Now this is at odds with the to the traditional interpretation of this poem (in the words of Ernest A. Fredricksmeyer [from his essay, 'Octavian and the Unity of Virgil's First Eclogue', Hermes 15: 3 (1961) 156]: 'we know that it was composed in 4I/40 B.C., after the confiscations of lands in Virgil's native province of Northern Italy on orders of Octavian, for the settlement of discharged veterans, and ... there is almost complete agreement that the ['god' referred to] is Octavian ... Most critics have interpreted the eclogue as an expression of the poet's personal gratitude to Octavian for the preservation of his property or, in any case, have seen unqualified praise of him in the poem.' But one of the reasons I prefer this reading of the poem is because it inflects the matter of pastoral itself through the lens of ownership, rather than patronage. It is a poem that says: it is not enough to praise the beauty of land in the countryside; we must also know -- who owns this. Rome, I am suggesting, is the locus not of political power (although obviously it was that) but of legal power, the place where property is bought and sold, and rightful title deeds recognised. The emphasis elsewhere in the poem is an almost Hesiodic emphasis on work, labour and trade: goats and cheeses, fruit and oxen -- not, whatever the critics say, a Theocritan sensual indolence in a bucolic paradise. All this, the poem is saying -- all the things Meliboeus lists in his mournful adieu at the end ('away, once happy flock! No more, stretched in some mossy grot, shall I watch you in the distance hanging from a bushy crag; no more songs shall I sing; no more, my goats, under my tending, shall you crop flowering lucerne and bitter willows!'), means nothing except as property.
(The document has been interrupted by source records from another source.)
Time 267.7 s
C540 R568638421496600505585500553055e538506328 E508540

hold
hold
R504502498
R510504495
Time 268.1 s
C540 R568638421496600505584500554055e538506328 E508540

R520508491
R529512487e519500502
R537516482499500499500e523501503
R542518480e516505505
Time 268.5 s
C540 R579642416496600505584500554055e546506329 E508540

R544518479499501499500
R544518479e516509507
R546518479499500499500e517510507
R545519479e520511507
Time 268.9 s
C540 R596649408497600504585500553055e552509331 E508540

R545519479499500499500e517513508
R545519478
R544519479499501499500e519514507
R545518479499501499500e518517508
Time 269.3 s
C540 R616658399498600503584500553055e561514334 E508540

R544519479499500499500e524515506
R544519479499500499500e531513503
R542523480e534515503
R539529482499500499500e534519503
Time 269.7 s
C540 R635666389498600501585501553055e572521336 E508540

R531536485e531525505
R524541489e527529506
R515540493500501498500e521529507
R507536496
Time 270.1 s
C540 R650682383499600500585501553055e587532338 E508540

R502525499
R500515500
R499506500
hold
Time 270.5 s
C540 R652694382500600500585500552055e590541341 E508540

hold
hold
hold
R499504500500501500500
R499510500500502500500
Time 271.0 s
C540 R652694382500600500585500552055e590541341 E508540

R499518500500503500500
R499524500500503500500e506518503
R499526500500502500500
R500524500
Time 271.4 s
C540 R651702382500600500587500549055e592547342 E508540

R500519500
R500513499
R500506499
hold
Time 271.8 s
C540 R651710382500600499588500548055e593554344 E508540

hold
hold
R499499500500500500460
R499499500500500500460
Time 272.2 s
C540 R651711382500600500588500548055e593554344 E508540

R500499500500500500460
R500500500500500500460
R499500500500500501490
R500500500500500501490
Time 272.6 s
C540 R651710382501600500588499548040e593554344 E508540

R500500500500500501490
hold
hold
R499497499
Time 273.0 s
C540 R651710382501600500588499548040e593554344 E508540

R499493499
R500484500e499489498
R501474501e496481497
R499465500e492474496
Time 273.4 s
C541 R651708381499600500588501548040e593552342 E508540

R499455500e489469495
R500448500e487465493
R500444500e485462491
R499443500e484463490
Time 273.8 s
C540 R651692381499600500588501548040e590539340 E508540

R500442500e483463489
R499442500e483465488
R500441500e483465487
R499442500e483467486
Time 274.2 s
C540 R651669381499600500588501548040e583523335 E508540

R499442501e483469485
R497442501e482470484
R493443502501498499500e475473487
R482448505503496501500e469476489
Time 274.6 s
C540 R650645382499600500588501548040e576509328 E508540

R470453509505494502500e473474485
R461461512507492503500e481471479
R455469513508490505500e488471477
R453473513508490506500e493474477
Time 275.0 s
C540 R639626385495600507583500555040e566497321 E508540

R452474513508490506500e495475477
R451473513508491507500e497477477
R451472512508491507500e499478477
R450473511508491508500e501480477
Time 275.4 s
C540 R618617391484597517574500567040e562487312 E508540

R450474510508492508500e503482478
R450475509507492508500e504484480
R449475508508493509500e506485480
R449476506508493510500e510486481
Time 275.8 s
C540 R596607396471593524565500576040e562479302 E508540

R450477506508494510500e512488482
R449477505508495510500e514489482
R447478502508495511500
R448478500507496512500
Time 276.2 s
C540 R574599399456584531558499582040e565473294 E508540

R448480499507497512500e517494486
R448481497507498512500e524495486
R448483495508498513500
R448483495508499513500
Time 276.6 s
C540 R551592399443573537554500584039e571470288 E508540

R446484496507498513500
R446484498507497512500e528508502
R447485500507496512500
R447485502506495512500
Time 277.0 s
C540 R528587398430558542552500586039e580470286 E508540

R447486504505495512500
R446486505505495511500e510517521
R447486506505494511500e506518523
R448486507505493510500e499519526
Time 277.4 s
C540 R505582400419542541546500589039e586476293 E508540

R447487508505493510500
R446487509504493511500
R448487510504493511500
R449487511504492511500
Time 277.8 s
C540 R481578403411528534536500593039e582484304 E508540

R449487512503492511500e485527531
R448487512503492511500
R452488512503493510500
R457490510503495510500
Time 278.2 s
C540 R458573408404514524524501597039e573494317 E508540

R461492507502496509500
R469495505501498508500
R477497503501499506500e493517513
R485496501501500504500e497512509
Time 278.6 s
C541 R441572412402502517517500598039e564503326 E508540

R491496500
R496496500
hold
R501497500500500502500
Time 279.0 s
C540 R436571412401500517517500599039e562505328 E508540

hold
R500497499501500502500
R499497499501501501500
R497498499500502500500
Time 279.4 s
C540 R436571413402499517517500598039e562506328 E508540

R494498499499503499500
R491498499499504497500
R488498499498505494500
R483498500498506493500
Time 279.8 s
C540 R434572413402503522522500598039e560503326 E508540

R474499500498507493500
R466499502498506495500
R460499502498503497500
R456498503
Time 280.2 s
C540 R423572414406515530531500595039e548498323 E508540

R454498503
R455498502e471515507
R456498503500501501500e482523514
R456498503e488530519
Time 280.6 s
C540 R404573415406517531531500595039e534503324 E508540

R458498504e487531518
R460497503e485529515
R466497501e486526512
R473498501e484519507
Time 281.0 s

Perhaps one reason why this reading has never, so far as I know, been advanced is that it seems to suggest a rather cynical, even money-grubbing financial ethos that is, or is seen as being, at odds with the escapist pleasures of pastoral more broadly conceived.  But I don't think this is right: more to the point, the poem very straightforwardly opposes two modes of apprhension of pastoral beauty and pleasure.  The difference is that one, Meliboeus's, is inflected via elegy and loss, and the other -- Tityrus -- through the sensual assuredness of possession. This also avoids the need to read the dialogue between the two of them in terms of the 'callousness' of seemingly-uncaring Tityrus for poor Meliboeus (as Christine Perkell puts it ['On Eclogue 1.79-83', 171]: 'many current critics view Tityrus as being of pedestrian imagination, callous, evasive, and morally insensitive'). But this is to miss the point: Tityrus isn't uncaring, any more than he is an allegorical representation of Virgil himself: he is, simply, representative of one mode of apprehension of pastoral living ('ownership') over another, less permanent one.